- Culture
- 06 Oct 15
My my, Meryl, aren’t we on a roll. Record-breaking Oscar-winning actress Meryl Streep has followed up last week’s assertion that she’s not a feminist (she’s a “humanist” apparently) with a hugely misguided and racially insensitive gesture while promoting her upcoming film Suffragette.
Streep, along with co-stars Carey Mulligan, Romola Garai and Anne-Marie Duff posed for a Time Out London publicity spread for Suffragette, which focuses on the suffragette movement in Britain in the early 1900s. Streep plays Emmeline Pankhurst in the film, and a quote was taken from one of Pankhurst’s 1913 speeches and brandished across a t-shirt that each cast member wore. The phrase? “I’d rather be a rebel than a slave.”
The t-shirt was criticised for its history-blind use of the word “slave.” While White women during the early 1900s of course faced a multitude of oppressions and a constant onslaught of misogyny, they were not, in fact, slaves – their personhood was never politically, socially and economically erased like enslaved Black people in America.
For many, the t-shirt and the offending phrase not only evokes America’s history of slavery, but diminishes it and appropriates it; transforming it into cynical marketing for a film about White women, with an all-White cast of privileged actresses.
The supposedly girl-power themed quote also has dismissive connotations, presenting slavery as a choice, a lifestyle, a position depending only on a battle of determination – not an unspeakable cruelty that was forced upon literally millions of Black people in America.
Understandably, Black activists and intersectional feminists were not happy.
“Meryl Streep has to know better. And if not, her publicist should have,” said activist and organiser Deray McKesson, while writer Mikki Kendall asserted that “Y'all have got to stop believing these false whitewashed histories of major social movements. The past wasn't all white.”

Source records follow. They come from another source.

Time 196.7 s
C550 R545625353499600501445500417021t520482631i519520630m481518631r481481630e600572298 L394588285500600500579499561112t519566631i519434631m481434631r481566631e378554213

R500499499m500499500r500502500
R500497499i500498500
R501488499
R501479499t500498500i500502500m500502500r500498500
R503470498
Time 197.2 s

While some people defended the use of the quote due to its historical accuracy, Pankhurst’s original speech had many other quotable moments that wouldn’t have seemed so tone-deaf. After all, if you want to assert that Shakespeare is one of the greatest writers in history, fine – but don’t use one of his anti-Semitic insults to prove it. Below is a passage from Pankhurst’s speech:
“I know that women, once convinced that they are doing what is right, that their rebellion is just, will go on, no matter what the difficulties, no matter what the dangers, so long as there is a woman alive to hold up the flag of rebellion. I would rather be a rebel than a slave. I would rather die than submit; and that is the spirit that animates this movement… I mean to be a voter in the land that gave me birth or that they shall kill me, and my challenge to the Government is: Kill me or give me my freedom: I shall force you to make that choice.”

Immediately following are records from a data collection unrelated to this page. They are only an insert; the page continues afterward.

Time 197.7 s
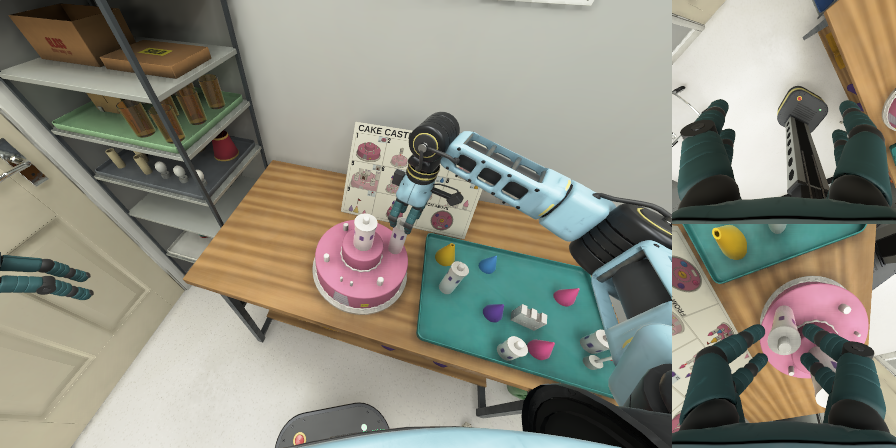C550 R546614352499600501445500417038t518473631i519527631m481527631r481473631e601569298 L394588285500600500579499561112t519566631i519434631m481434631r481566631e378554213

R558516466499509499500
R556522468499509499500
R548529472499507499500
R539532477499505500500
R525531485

There are numerous quotes embedded in the speech that would have been even more appropriate and on-point for the film’s marketing – however, none as obviously commercial. The fact that not one PR rep for the actresses, nor the stylists or photographers or even the actresses themselves acknowledged that the t-shirt could possibly be problematic speaks volumes about the lack of representation and acknowledgement of people of colour in Hollywood.
However, that the chosen slogan was deemed more palatable than “Kill me or give me my freedom” or “I would rather die than submit” also speaks volumes about the attitude to feminism at large. By choosing the one quote without violence, explicit demands or political manifesto, the faux-feminism that Streep, Carey and co. are brandishing as a marketing technique is socially palatable. “I would rather be a rebel than a slave” is the definition of White feminism; it’s tone-deaf, thinks itself trendy, and will sell out in Urban Outfitters. “I would rather die than submit” is too explicitly political to be attractive; it’s radical and unapologetic, and therefore was never going to be worn by Hollywood actresses. It was never going to be a slogan.
Though maybe the past week demonstrates a lesson we’re incredibly slow to learn: we shouldn’t be looking to celebrities and actors for informed, politically engaged statements on history or society. They’ve never claimed to be nor proven themselves to be experts (obviously.) If nothing else, hopefully the social media uproar over the t-shirts will have introduced people to the educated, impassioned and socially aware activists, academics, poets and writers who address racism and misogyny every day – and in ways far more engaging, important and empowering than putting a caption on a stupid fucking t-shirt.